Under random order, rejection growth jams only at fully-enclosed holes — cells where all 6 neighbours are already placed. That configuration forces all 6 boundary edges to be interior, making every rotation close a loop. Such holes are rare (~3 × 10−4 per cell), so the density still reaches ~0.9997 before jamming completely.

The spiral's jam-free guarantee is genuinely an artifact of placement order: spiral cells are placed with at most 4 already-placed neighbours, and that geometry always leaves a safe rotation available. Random order eventually exposes the fully-enclosed configuration, but so rarely that the final density is essentially 1.

In contrast to the loop-erasing process (which actively removes tiles to maintain progress), rejection growth simply skips problematic cells.
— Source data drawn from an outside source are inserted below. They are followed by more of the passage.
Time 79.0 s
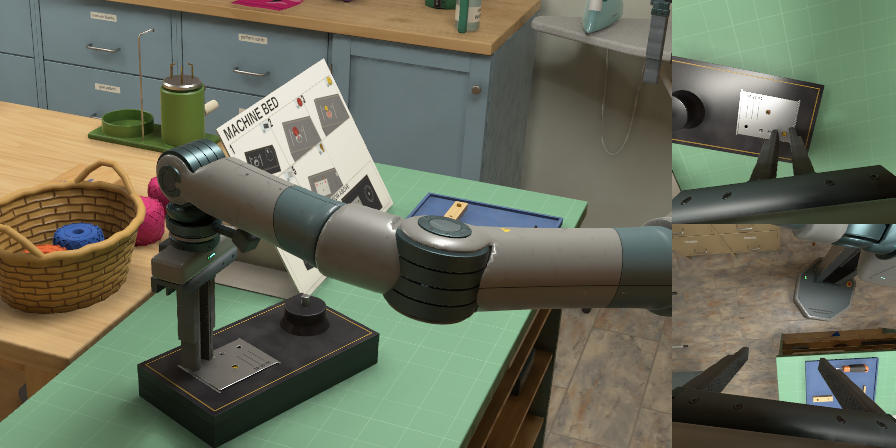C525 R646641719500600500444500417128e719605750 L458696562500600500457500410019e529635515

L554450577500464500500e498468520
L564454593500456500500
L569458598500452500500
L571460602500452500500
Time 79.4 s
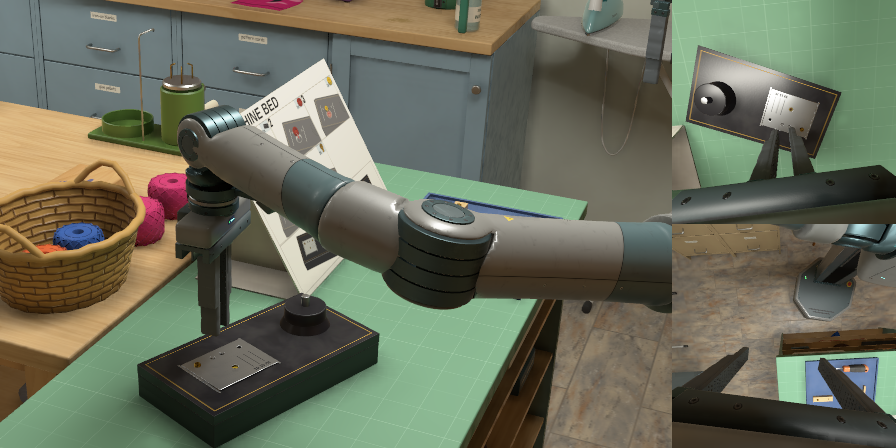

The two processes represent opposite strategies: one destructive and scale-free, the other conservative and nearly complete.

Four processes, one loop gas

All four questions ultimately reduce to properties of the underlying loop gas: the marginal exponent α ≈ 2.09 explains the glacial convergence of the loop-tile fraction; the short-range gap distribution explains why that exponent sits at its marginal value; the loop-size distribution is inherited by the avalanche spectrum (τ ≈ 1.97 ≈ α); and the geometry of spiral ordering explains why rejection growth never jams there but does in random order.

The loop-erasing process produces driven, scale-free avalanches (an SOC-like phenomenon) but with inherited rather than self-tuned criticality. The frontier advances forever at an exponentially decelerating rate — a subtler form of persistence than simple growth, and one that was initially misread as saturation.